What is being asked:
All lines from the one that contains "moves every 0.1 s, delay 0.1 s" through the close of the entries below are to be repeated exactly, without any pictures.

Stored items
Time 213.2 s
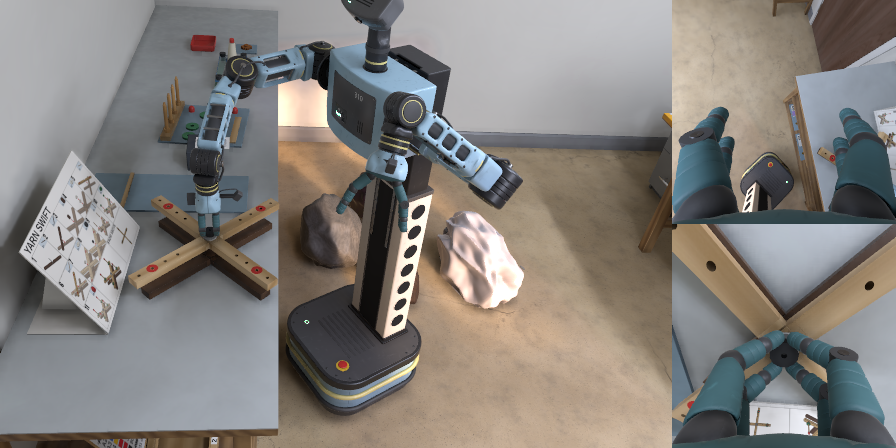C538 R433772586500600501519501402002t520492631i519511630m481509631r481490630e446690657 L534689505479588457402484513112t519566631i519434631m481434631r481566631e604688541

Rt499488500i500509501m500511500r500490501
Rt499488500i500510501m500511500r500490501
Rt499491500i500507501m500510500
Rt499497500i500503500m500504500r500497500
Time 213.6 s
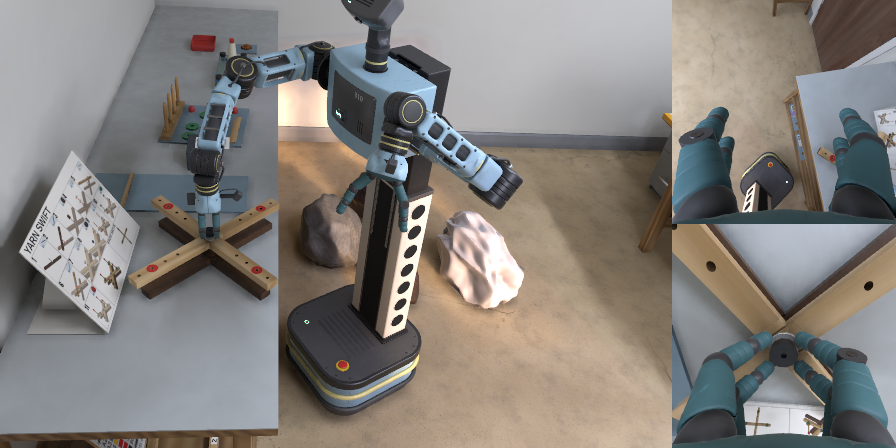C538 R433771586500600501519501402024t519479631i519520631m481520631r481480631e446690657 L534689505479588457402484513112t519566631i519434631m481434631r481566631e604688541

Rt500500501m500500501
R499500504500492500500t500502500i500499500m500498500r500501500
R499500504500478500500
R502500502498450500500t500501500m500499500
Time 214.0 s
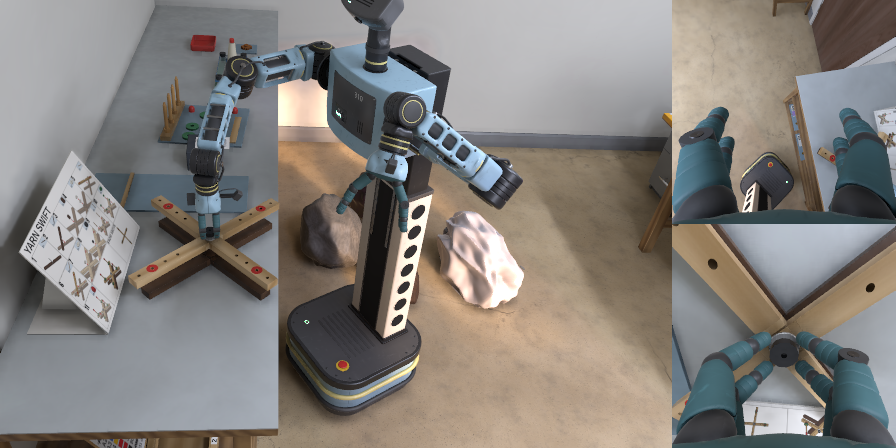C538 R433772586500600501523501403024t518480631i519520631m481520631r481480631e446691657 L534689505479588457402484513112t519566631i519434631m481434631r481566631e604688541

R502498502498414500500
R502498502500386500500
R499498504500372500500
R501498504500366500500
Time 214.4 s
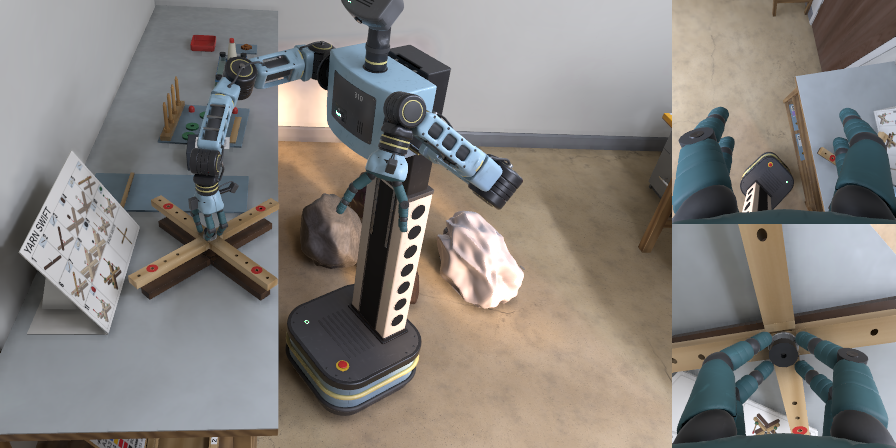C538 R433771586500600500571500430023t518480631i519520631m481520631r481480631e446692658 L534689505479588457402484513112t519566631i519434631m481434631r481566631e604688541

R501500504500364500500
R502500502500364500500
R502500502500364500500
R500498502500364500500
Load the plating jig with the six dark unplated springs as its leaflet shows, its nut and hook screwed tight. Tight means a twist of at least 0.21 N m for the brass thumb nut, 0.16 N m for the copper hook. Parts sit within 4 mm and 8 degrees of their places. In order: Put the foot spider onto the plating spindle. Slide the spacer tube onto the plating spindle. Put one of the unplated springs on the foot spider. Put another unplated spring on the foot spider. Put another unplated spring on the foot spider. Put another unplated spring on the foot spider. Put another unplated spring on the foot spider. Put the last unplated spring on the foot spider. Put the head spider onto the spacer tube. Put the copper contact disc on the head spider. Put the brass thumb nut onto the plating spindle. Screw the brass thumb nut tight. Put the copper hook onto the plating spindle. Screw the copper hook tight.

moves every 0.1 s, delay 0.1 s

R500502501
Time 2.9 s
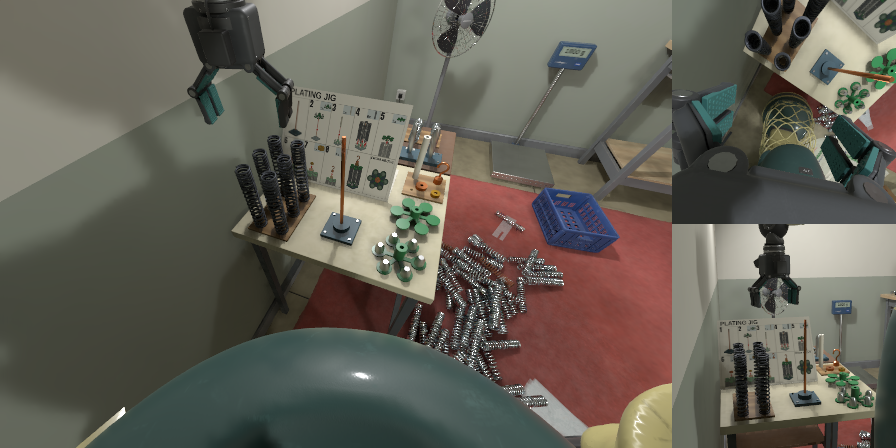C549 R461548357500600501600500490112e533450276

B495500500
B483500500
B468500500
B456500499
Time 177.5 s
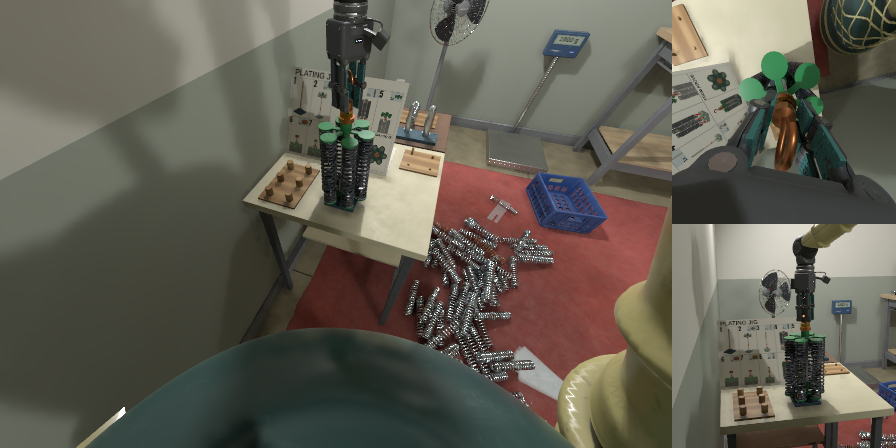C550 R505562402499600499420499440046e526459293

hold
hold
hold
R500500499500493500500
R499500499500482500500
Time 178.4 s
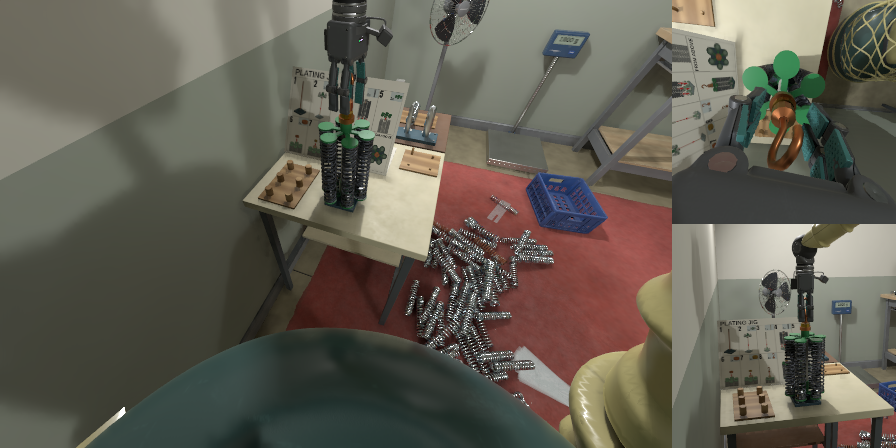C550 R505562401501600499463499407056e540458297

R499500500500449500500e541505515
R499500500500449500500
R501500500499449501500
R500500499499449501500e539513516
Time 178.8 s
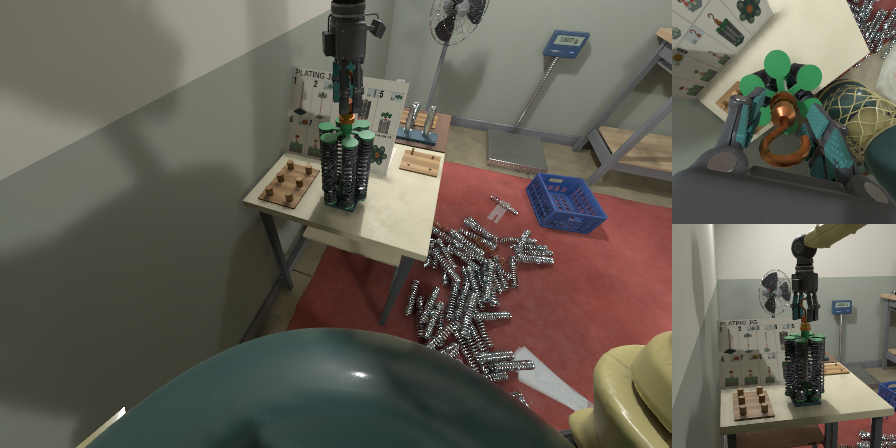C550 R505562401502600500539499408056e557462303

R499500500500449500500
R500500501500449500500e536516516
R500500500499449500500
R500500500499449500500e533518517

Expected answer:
moves every 0.1 s, delay 0.1 s

R500502501
Time 2.9 s
C549 R461548357500600501600500490112e533450276

B495500500
B483500500
B468500500
B456500499
Time 177.5 s
C550 R505562402499600499420499440046e526459293

hold
hold
hold
R500500499500493500500
R499500499500482500500
Time 178.4 s
C550 R505562401501600499463499407056e540458297

R499500500500449500500e541505515
R499500500500449500500
R501500500499449501500
R500500499499449501500e539513516
Time 178.8 s
C550 R505562401502600500539499408056e557462303

R499500500500449500500
R500500501500449500500e536516516
R500500500499449500500
R500500500499449500500e533518517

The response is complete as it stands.